The first withdrawal is for Practice Note No. 31, which relates to the interest paid on borrowed money.

In South African tax law, taxpayers are entitled to a deduction in interest paid where that interest is incurred in the production of income through a venture or a trade. In effect, lending money to conduct business and make money.

According to ENSAfrica, through the PN31, SARS generally allows the deduction of expenditure incurred in the production of income even though the receipt or accrual of the income does not constitute the carrying on of a trade.

An example of this is when a taxpayer lends money to borrow out at a higher rate or has surplus funds to invest. SARS describes the situation as follows:

“Should a person, therefore, borrow money at a certain rate of interest with the specific purpose of making a profit by lending it out at a higher rate of interest, it may well be that the person has entered into a “venture” and is thus carrying on a trade.

In other words, interest paid on funds borrowed for purposes of lending them out at a higher rate of interest will, in terms of section 11(a) of the Act, constitute an admissible deduction from the interest so received by virtue of the fact that this activity constitutes a profit-making venture.”

However, SARS has noted an increasing trend of this provision being abused to obtain and maximise this deduction without the ‘profit-making’ part being reflected in the taxpayer’s gross income.

“There has been increasing abuse of the concession provided for in PN31 where taxpayers have relied on the PN as a means to structure transactions or undertake transactions in order to obtain a deduction of interest or expenditure incurred, which would not otherwise have been allowed as a deduction under the Income Tax Act 58 of 1962,” it said.

“As tax legislation has developed over the years, resulting in the reclassification of certain income streams to interest, this has further allowed taxpayers the deduction under the PN against the reclassified income.”

SARS said that it has noticed increased abuse, where transactions are structured to maximise the deduction of interest or other expenditure incurred using PN31 whilst there is no corresponding inclusion in gross income for the recipient.
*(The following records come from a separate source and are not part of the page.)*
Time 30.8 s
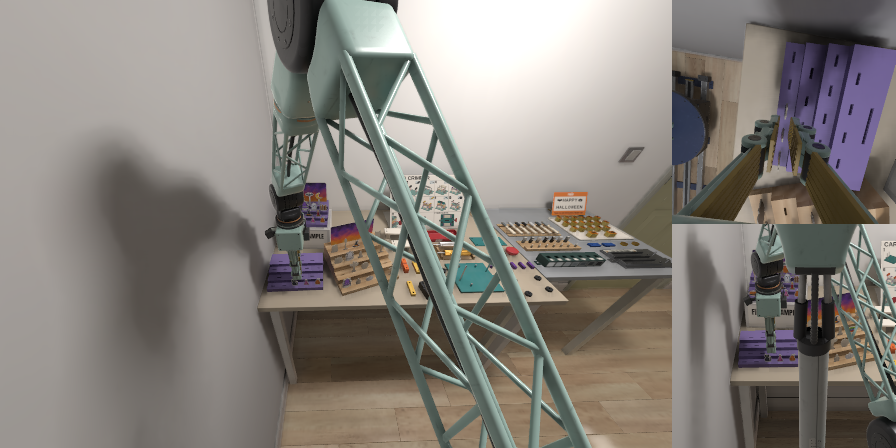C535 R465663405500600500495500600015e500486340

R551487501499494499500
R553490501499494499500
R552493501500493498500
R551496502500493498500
This is achieved where the transactions are concluded with either exempt or non-resident taxpayers, it said.

The intended withdrawal will apply for years of assessment commencing on or after 1 March 2023.

If implemented, the withdrawal may impact taxpayers who rely, inter alia, on the provisions of PN31 when claiming interest deductions, ENSAfrica said.

The second change from SARS is the withdrawal is Practice Note 37 of 1995, which relates to the deduction of fees paid to accountants, bookkeepers and tax consultants for the completion of income tax returns.

Under this provision, any taxpayers whose income consists solely of remuneration and/or interest and dividends will be entitled to a tax deduction in respect of fees paid to accountants, bookkeepers, tax consultants and other professional persons or institutions for the completion of their tax returns.

However, because of changes to technology and the way the tax industry works, this note is no longer necessary, the taxman said.

According to SARS, when this note was introduced, it created the term “registered tax practitioner”.

“The effect of this introduction means that only persons that are ‘registered tax practitioners’ as defined, may provide tax advice or assist in completing a tax return for a fee,” it said.

Therefore, PN37, in its current form, does not incorporate the requirements of the Tax Administration Act, it said.

“The modernisation of the e-filing system has also simplified the process of submitting tax returns, and assistance is provided to taxpayers in person or electronically by SARS in this regard,” the revenue service said.

As with PN31, the withdrawal of PN37 is expected to take place from March 2023. SARS has invited comment on the withdrawal through to 15 December 2022.